Crypto Commodities: Bitcoin and Ether and their Legal Status in US Courts

A courthouse under a setting sun, scale in one hand, and a Bitcoin & Ether coin in the other, symbolizing balance & justice in the crypto world. Use pastel shades for a futuristic, soft feel. Landscape to depict two paths diverging, signifying the SEC & CFTC. Mood: contemplative.

In a recent dismissal order of a class action lawsuit against the decentralized exchange Uniswap, United States District Court Judge, Katherine Polk Failla referred to Ether and Bitcoin as “crypto commodities.” This label aided in her reasoning for the case dismissal, wherein Uniswap users alleged losses due to scam tokens on the exchange. However, she disregarded their argument that the token sales fell under the Exchange Act jurisdiction.

It’s worth mentioning that Judge Failla’s involvement isn’t limited to this case alone; she is also overseeing the Securities and Exchange Commission (SEC) lawsuit against Coinbase and has had prior experience with other crypto cases, including those related to Tether and Bitfinex.

Interestingly, the legal classification of cryptocurrencies in the U.S. does not stem entirely from Failla’s comment. Other judges have previously made decisions on cryptocurrencies such as XRP, which was categorized as a security when sold through programmatic sales on exchanges in July.

The SEC and the Commodity Futures Trading Commission (CFTC) have been navigating a murky territory, with both entities laying claims on different aspects of cryptocurrencies. In a noteworthy incidence, SEC chair Gary Gensler once claimed that “everything other than Bitcoin” falls under the SEC’s purview. Conversely, the CFTC has stood its ground by claiming Ether and other digital currencies as commodities.

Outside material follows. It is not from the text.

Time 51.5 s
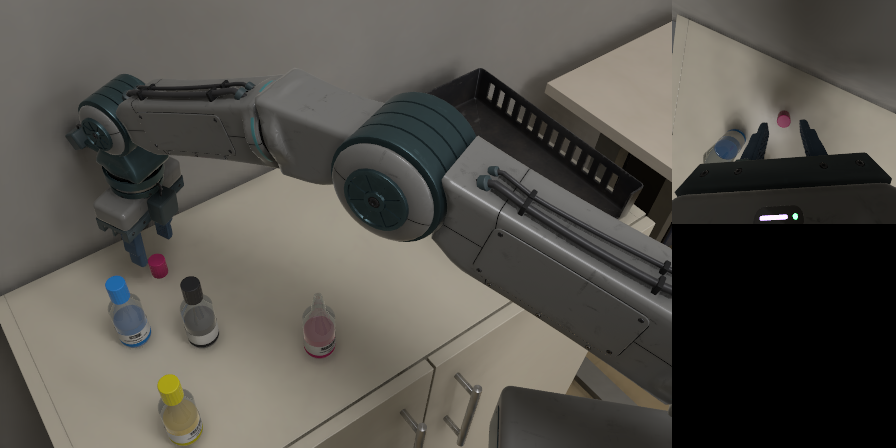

Amidst these conflicting stances, U.S. lawmakers are yet to finalize which agency — the SEC or the CFTC — will eventually carry the baton of authority over digital-assets. Multiple bills aiming to provide digital asset regulatory clarity are slowly advancing in the Congress, which vary in assigning authority between the two regulators.

Among them, the Financial Innovation and Technology for the 21st Century Act, is seeking to establish a process for categorizing cryptocurrencies into either securities or commodities. Some legislation, such as the Digital Commodity Exchange Act, proposes to hand over the reins of power to a regulator and make crypto spot exchanges registered and regulated under the CFTC.

The Digital Asset Market Structure Bill, on the other hand, advocates that cryptocurrencies should undergo SEC certification to prove adequate decentralization before being given commodity status. These developments are indicative of the growing importance of legal classifications for digital assets, paving the way for a more organized and well-regulated crypto environment in the future.